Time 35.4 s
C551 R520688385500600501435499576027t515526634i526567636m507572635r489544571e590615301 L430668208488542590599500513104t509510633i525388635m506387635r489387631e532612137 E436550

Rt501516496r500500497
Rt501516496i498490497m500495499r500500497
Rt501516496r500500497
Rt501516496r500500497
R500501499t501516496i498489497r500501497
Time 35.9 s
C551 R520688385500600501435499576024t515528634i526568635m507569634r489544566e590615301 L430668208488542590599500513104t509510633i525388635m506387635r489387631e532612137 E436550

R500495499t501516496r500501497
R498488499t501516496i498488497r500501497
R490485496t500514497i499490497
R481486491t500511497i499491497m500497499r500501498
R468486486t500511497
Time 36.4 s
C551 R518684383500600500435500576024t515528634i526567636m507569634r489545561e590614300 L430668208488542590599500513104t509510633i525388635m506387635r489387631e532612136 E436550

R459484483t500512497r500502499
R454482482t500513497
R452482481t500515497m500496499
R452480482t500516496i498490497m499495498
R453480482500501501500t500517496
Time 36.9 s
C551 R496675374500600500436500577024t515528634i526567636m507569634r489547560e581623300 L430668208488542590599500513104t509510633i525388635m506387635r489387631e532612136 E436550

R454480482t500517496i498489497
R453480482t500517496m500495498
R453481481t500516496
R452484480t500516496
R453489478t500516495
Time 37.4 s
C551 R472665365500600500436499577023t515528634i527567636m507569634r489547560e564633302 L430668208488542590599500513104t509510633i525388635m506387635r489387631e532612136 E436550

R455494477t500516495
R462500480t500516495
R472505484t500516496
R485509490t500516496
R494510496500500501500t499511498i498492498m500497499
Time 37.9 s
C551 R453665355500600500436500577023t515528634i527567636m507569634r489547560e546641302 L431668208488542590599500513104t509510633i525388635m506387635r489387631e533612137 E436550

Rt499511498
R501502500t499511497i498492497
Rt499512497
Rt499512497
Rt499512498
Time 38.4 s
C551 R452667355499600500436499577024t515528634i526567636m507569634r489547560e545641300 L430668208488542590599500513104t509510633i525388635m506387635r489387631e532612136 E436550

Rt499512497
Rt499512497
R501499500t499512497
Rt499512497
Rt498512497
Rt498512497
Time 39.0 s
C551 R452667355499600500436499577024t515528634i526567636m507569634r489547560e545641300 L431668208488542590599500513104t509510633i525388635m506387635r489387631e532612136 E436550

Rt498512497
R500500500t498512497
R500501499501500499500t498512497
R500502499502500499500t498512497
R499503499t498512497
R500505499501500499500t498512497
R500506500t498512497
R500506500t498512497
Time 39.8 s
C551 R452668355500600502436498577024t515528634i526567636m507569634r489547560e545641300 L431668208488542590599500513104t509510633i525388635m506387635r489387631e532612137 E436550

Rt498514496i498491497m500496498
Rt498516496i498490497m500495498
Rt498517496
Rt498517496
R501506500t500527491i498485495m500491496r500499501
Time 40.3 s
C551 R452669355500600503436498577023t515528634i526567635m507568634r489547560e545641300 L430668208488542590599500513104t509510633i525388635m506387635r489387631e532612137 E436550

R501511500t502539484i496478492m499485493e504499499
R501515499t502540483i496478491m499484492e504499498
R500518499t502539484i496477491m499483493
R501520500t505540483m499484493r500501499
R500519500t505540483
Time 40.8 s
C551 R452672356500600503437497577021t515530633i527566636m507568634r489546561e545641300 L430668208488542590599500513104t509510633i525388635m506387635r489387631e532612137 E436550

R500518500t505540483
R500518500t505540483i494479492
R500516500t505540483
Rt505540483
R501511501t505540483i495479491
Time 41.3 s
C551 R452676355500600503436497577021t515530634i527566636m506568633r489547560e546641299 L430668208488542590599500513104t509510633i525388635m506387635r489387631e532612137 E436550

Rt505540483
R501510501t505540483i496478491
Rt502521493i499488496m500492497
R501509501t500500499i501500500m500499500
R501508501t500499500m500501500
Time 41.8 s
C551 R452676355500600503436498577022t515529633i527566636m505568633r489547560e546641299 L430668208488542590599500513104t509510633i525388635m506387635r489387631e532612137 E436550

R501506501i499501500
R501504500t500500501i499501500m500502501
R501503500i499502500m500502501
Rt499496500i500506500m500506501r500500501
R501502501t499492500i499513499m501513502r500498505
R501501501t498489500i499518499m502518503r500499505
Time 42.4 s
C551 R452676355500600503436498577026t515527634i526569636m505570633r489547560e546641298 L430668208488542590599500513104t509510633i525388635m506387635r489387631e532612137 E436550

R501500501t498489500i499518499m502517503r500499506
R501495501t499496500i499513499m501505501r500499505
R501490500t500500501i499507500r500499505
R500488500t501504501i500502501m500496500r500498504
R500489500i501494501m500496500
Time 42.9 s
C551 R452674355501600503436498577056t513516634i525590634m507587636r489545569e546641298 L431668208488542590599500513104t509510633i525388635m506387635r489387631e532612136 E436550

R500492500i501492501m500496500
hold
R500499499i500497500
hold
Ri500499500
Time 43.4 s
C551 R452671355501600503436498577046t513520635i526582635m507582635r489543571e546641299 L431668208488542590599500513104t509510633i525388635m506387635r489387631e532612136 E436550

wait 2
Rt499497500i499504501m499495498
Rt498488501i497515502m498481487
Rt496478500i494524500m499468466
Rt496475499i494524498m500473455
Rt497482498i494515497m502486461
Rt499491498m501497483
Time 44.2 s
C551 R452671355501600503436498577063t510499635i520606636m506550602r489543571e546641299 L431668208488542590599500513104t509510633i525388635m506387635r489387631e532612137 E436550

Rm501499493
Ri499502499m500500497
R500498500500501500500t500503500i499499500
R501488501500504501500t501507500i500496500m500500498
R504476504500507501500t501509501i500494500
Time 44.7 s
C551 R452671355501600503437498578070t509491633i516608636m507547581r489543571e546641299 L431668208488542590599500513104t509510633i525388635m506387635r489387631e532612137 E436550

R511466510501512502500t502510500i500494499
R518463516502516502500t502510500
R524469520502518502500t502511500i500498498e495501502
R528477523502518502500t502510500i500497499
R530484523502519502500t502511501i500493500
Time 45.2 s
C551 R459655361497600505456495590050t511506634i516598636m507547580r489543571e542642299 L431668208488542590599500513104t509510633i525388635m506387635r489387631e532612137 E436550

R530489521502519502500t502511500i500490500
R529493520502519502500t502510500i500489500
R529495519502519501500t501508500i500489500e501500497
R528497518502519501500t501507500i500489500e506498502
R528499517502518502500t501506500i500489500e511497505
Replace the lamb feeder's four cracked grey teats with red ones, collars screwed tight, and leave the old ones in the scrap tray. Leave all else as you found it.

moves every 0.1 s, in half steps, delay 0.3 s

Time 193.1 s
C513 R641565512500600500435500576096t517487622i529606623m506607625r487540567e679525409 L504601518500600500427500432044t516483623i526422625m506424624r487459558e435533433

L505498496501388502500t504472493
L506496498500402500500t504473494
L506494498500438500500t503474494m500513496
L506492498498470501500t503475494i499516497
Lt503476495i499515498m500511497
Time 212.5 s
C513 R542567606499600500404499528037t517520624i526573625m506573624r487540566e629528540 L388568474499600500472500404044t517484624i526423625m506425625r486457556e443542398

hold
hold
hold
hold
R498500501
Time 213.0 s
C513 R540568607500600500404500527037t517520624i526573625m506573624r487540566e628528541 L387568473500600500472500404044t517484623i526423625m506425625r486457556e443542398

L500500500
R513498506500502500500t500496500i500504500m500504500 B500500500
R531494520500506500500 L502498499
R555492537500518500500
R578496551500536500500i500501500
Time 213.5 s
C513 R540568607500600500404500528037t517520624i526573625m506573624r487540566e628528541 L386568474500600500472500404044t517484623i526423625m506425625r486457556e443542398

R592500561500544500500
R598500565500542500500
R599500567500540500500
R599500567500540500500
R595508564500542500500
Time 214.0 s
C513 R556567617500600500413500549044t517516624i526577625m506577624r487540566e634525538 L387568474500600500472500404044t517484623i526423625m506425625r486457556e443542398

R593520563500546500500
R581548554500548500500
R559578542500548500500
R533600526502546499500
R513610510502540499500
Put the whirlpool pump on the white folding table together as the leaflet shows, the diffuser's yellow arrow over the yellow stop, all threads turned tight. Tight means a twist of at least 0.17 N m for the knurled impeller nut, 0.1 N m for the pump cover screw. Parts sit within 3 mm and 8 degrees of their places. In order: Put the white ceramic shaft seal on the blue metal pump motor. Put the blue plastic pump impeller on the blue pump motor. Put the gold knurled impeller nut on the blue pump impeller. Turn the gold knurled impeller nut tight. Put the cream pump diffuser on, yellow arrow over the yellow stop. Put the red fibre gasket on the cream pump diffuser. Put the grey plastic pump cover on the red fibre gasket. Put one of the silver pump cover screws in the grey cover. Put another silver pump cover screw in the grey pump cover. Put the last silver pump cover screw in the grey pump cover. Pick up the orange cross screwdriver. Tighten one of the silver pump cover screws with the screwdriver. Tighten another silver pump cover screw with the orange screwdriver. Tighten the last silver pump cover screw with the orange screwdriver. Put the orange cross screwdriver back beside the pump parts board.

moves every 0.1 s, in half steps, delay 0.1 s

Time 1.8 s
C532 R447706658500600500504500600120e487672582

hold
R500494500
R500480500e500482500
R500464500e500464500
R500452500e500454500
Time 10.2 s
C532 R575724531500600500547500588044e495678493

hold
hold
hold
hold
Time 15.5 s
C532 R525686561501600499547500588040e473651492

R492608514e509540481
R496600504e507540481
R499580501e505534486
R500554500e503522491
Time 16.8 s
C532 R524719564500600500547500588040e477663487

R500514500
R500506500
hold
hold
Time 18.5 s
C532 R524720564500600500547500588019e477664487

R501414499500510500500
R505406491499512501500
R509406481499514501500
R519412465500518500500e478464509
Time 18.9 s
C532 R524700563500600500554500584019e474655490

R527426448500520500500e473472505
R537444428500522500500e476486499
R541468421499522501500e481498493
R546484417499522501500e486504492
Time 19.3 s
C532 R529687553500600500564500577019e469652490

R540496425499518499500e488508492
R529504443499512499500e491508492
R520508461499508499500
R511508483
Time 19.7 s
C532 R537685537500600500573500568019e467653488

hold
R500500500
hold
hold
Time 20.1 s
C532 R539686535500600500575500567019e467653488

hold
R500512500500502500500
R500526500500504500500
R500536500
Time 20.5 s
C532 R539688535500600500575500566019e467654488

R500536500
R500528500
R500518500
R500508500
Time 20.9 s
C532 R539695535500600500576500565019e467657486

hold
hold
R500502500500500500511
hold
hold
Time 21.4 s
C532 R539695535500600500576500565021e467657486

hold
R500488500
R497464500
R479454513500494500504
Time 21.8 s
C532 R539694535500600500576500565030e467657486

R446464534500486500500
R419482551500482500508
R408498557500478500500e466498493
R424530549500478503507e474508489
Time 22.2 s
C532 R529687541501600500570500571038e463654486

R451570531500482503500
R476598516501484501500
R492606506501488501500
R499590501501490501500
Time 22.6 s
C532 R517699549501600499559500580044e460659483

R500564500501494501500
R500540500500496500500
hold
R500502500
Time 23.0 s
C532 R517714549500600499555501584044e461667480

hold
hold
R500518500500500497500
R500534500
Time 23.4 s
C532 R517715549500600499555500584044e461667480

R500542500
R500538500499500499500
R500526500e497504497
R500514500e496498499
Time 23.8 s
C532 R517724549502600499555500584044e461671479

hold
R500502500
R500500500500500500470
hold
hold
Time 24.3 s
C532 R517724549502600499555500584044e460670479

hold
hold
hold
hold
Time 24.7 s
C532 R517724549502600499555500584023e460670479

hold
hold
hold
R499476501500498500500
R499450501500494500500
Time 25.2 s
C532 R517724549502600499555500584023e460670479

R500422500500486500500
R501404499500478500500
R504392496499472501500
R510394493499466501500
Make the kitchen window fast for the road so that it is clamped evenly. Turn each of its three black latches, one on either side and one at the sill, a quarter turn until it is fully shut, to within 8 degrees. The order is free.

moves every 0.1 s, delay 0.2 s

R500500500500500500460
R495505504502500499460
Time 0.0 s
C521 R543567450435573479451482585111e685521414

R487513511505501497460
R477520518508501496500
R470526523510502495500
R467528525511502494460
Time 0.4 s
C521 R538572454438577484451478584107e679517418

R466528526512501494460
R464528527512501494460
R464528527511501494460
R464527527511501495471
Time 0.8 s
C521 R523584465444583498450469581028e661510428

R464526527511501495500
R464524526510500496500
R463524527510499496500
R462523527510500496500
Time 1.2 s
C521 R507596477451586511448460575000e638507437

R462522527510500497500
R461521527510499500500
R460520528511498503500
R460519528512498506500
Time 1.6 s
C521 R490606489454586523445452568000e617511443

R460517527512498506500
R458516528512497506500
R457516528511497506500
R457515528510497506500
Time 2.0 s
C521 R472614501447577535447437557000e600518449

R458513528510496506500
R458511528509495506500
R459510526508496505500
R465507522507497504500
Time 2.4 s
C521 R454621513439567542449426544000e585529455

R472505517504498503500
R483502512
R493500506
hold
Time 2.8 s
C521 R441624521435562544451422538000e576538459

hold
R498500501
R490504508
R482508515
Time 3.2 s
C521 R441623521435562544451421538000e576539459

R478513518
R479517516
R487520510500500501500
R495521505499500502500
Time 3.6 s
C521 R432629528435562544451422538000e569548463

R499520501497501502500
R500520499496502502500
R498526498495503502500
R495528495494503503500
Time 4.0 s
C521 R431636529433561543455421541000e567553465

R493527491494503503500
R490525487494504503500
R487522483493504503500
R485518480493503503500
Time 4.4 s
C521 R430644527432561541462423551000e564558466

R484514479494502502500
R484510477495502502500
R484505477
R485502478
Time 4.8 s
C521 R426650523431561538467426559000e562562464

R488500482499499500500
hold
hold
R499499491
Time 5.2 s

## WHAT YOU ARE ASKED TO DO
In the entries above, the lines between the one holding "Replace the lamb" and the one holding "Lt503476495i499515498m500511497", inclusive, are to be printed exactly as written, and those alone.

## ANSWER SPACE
Replace the lamb feeder's four cracked grey teats with red ones, collars screwed tight, and leave the old ones in the scrap tray. Leave all else as you found it.

moves every 0.1 s, in half steps, delay 0.3 s

Time 193.1 s
C513 R641565512500600500435500576096t517487622i529606623m506607625r487540567e679525409 L504601518500600500427500432044t516483623i526422625m506424624r487459558e435533433

L505498496501388502500t504472493
L506496498500402500500t504473494
L506494498500438500500t503474494m500513496
L506492498498470501500t503475494i499516497
Lt503476495i499515498m500511497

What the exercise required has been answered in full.